Je plaisantais en fait quand nous parlions de ce sujet hier que j’ai un problème que j’aime avouer sur Trailhead, et c’est en deux parties, en est une, j’ai du mal à terminer les badges, surtout si je suis distrait par autre chose, comme les e-mails ou Slack, ou si je fais un badge entre une réunion en milieu de journée. Et puis l’autre chose que je vais admettre sans vergogne au début, Mike, c’est que même si je suis votre podcast depuis des années, je n’écoute pas de podcasts parce que je dois me concentrer sur ça à 100%. Et si je me concentre sur ça à 100%, je pourrais aussi bien regarder une vidéo. Et donc je regarde juste des vidéos.

Mike Gerholdt : Exact.

Joe Sterne : Ouais. Autrefois, si vous m’aviez déjà vu essayer d’écouter un podcast dans la voiture, c’est littéralement de moi que je me disputais avec les gens sur le podcast, mais ils ne peuvent pas m’entendre me disputer. C’est donc une conversation unilatérale très étrange. Mais cela se trouve être l’un des avantages intéressants d’être neurodivergent, en particulier dans le domaine du TDAH, c’est que vous pouvez réellement vous hyperfocaliser. Et j’ai découvert qu’en écoutant des choses, si ce n’est pas de la musique, je dois me concentrer dessus, sinon je les coupe complètement. Mais de toute façon, je ne veux pas aller trop loin dans un terrier de lapin, mais je voulais parler de la façon dont j’ai utilisé certaines stratégies, en tant que personne neurodivergente, dans l’écosystème Salesforce pour aider à réussir dans l’écosystème Salesforce .

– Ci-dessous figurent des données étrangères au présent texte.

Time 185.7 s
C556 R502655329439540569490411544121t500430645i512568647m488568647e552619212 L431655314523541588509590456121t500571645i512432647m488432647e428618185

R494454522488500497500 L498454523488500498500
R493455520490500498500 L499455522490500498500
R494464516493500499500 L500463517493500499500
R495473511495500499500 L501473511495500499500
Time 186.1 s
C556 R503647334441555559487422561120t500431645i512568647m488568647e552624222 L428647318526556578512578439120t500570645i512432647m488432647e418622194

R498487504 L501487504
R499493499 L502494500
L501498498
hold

Mike Gerholdt : Je pense donc que c’est très important. Et quand j’ai vu ton post, j’ai su que je voulais t’avoir sur le podcast car c’est un de ces aspects où je me sens sur le pod, on parle beaucoup de produit et de produit d’apprentissage et on oublie l’ambiance dans laquelle tout le monde vit Et l’atmosphère de chacun est un peu différente et le style d’apprentissage de chacun est un peu différent. Et je pense que les gens disent respectueusement : « Oh, c’est difficile à avoir, c’est difficile pour moi de faire attention ou de faire ça », ou vous avez un TDA ou un TDAH, et ils ne comprennent vraiment pas qu’il y a une différence entre simplement ne pas être capable de se concentrer sur cette tâche et de l’avoir réellement.

Joe Sterne : Exact.

Mike Gerholdt : Ce que vous avez décrit dans une certaine mesure et c’est bien que vous ne puissiez pas écouter le podcast. Il y a beaucoup de fois, j’ai trouvé sur une tangente relatable quand je conduis quelque part, j’aime écouter de la musique plus que je fais des podcasts parce que j’écouterai le podcast si attentivement, que j’oublierai où je suis.

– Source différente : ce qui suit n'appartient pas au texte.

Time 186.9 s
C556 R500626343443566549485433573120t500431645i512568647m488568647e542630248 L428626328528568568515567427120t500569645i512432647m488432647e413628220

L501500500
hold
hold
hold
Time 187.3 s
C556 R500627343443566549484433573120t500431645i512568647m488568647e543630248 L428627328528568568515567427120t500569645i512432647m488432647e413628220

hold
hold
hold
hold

Joe Sterne : Oui, exactement.

Mike Gerholdt : J’ai raté les virages. J’ai arrêté de faire attention au GPS. Mais je pense que c’est le point que vous avez soulevé, et plongeons-y quand vous apprenez, il y a cette idée qu’il y a cet environnement parfait. J’ai souvent conduit sur la route. Et mon exemple est que vous regardez un panneau d’affichage, et je pense que les bons panneaux d’affichage sont ceux où vous pouvez le regarder et saisir l’information en quelques secondes. Et les vraiment mauvais sont ceux où je le regarde et je pense, donc clairement quelqu’un était assis dans une pièce, pas de distractions, avait un morceau de papier géant ou cette image devant eux, et c’est tout ce à quoi ils ont prêté attention .

Et ils ne se sont pas souvenus que leur public cible était peut-être une mère célibataire qui, dans leur environnement sur la route, est dans un SUV ou une camionnette et peut-être qu’il y a un enfant qui se comporte mal ou qu’il y a de la musique, ou quelqu’un a fait une embardée devant eux ou c’est mauvais météo, et l’atmosphère dans laquelle ils vivent pendant qu’ils regardent cette annonce pour l’approuver pour un panneau d’affichage est très différente du monde dans lequel leur public cible va réellement en faire l’expérience. Et dans une certaine mesure, j’y pense parce que mon équipe travaille sur certains modules Trailhead. Lorsque nous nous asseyons et examinons ces questions et réfléchissons à cela, nous sommes absents des distractions, des notifications Slack, des choses qui se passent. Quand la réalité est que les gens qui prennent un badge Trailhead sont assis là avec Slack ouvert, les notifications arrivent, les e-mails peuvent sonner, Twitter, TikTok, qui sait, directement sur leur téléphone, quelqu’un leur envoie des SMS. Et cela n’inclut même pas seulement leur capacité à apprendre et à consommer.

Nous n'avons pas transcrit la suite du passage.